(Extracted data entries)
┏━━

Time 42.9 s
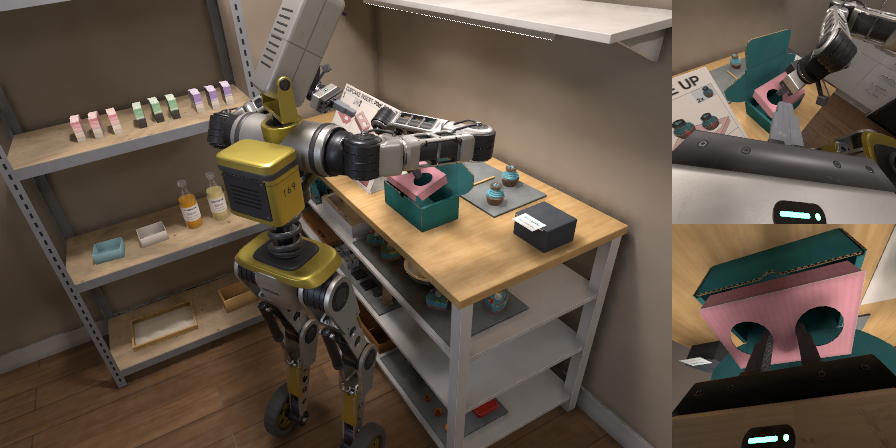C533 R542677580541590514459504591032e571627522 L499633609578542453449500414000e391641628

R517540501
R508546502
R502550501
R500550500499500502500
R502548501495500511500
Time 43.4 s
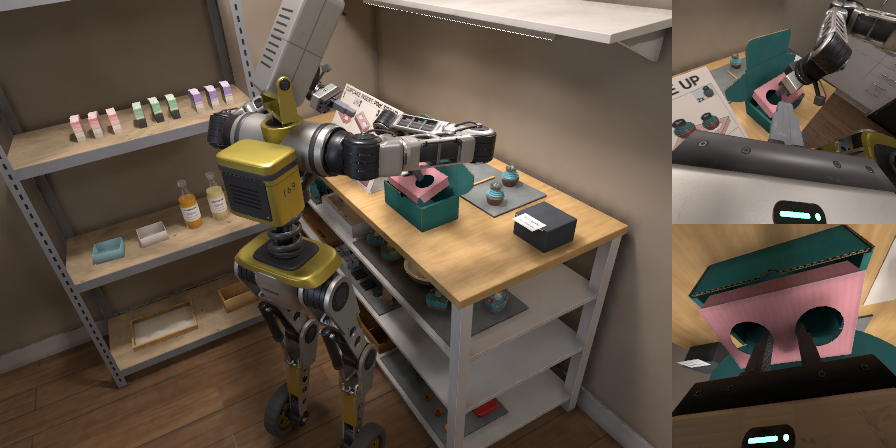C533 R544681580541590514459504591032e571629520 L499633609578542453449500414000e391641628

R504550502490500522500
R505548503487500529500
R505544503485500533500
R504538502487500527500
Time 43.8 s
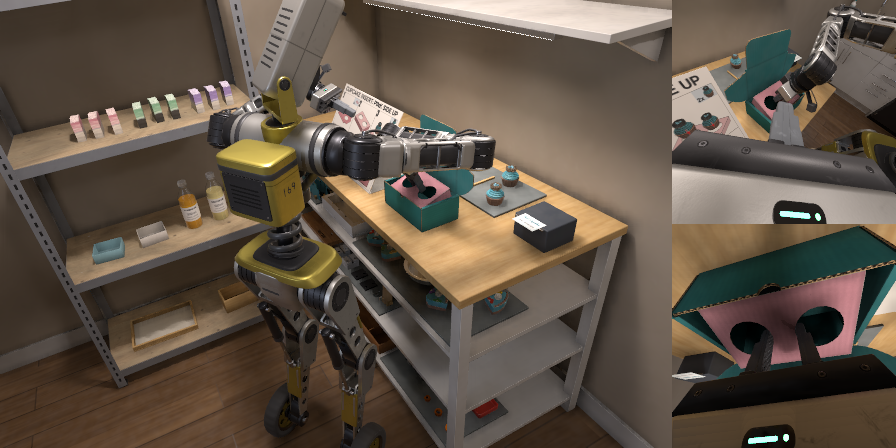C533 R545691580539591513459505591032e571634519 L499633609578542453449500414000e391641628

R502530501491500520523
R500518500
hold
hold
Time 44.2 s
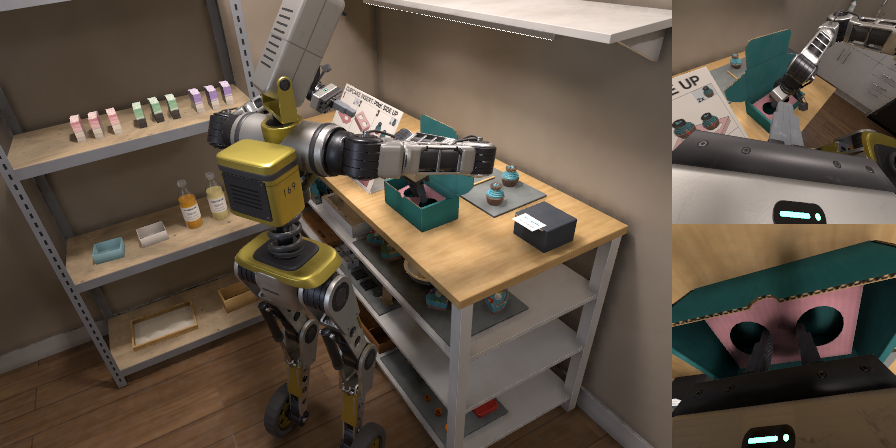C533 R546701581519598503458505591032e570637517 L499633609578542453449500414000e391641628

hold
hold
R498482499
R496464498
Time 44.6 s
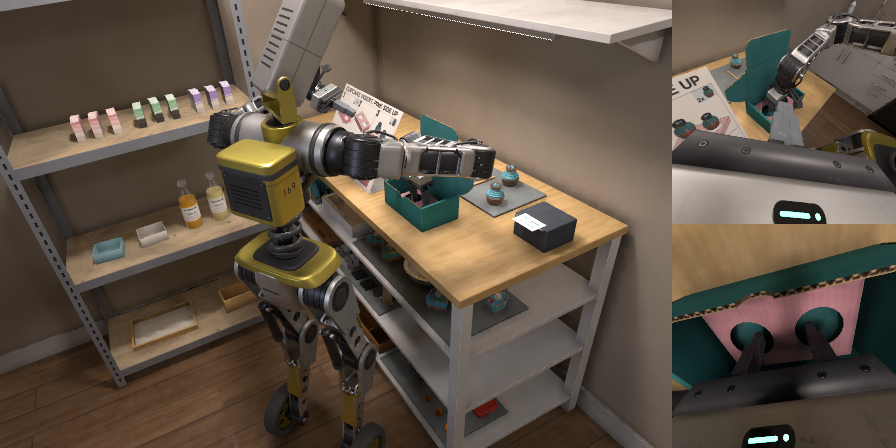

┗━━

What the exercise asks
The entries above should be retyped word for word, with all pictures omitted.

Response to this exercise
Time 42.9 s
C533 R542677580541590514459504591032e571627522 L499633609578542453449500414000e391641628

R517540501
R508546502
R502550501
R500550500499500502500
R502548501495500511500
Time 43.4 s
C533 R544681580541590514459504591032e571629520 L499633609578542453449500414000e391641628

R504550502490500522500
R505548503487500529500
R505544503485500533500
R504538502487500527500
Time 43.8 s
C533 R545691580539591513459505591032e571634519 L499633609578542453449500414000e391641628

R502530501491500520523
R500518500
hold
hold
Time 44.2 s
C533 R546701581519598503458505591032e570637517 L499633609578542453449500414000e391641628

hold
hold
R498482499
R496464498
Time 44.6 s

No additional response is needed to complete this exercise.